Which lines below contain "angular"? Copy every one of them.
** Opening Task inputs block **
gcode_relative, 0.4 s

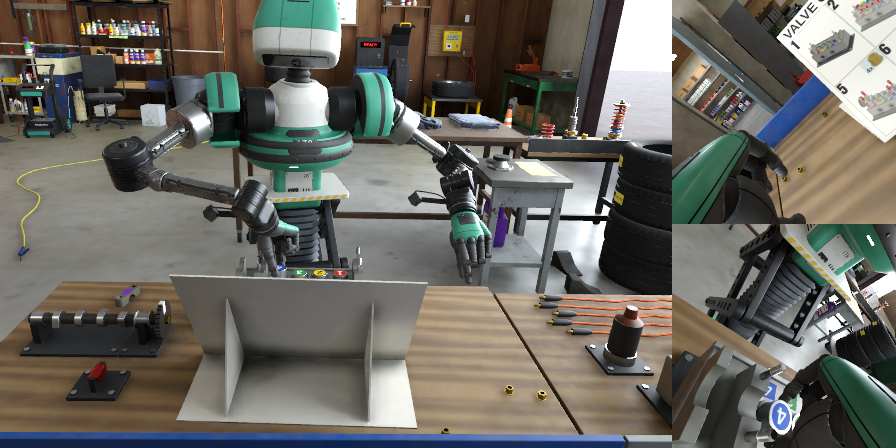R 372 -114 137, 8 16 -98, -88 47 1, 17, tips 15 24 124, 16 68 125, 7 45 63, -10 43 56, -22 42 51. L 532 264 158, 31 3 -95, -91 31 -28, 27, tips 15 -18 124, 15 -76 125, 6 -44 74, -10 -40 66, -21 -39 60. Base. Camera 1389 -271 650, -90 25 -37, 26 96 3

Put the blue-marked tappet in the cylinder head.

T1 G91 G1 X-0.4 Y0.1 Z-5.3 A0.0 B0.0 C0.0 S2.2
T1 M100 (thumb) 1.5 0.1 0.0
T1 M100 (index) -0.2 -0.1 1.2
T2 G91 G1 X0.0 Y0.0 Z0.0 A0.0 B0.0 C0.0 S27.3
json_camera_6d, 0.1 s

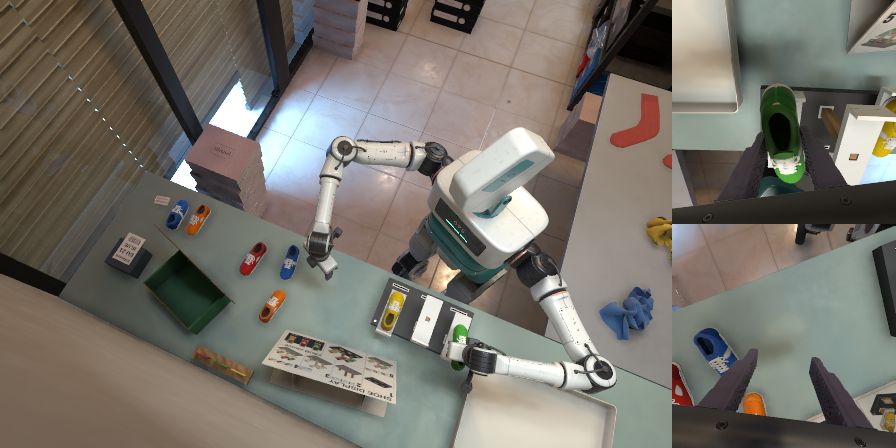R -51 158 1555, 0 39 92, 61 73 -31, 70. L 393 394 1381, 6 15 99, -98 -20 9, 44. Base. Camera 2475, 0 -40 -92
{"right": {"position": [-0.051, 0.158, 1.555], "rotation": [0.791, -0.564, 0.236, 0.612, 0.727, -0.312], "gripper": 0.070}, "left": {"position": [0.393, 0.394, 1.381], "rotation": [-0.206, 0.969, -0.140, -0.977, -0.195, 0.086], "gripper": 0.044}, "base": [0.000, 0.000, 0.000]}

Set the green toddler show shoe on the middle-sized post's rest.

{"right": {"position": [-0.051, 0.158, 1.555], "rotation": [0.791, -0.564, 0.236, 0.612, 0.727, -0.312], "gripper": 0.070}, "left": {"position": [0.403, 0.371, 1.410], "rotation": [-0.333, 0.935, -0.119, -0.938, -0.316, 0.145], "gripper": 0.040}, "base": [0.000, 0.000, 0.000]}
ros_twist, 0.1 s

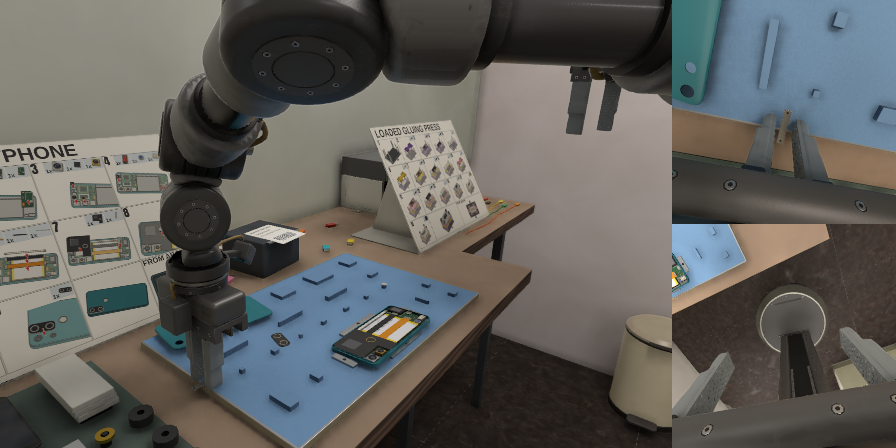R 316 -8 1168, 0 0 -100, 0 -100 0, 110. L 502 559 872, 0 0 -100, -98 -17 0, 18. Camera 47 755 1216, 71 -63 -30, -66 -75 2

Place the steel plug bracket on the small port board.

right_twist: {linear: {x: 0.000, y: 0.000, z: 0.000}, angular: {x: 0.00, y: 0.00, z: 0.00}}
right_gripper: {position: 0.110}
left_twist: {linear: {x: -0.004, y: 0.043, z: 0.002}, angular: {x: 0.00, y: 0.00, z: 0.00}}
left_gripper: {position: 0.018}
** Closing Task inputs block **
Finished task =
right_twist: {linear: {x: 0.000, y: 0.000, z: 0.000}, angular: {x: 0.00, y: 0.00, z: 0.00}}
left_twist: {linear: {x: -0.004, y: 0.043, z: 0.002}, angular: {x: 0.00, y: 0.00, z: 0.00}}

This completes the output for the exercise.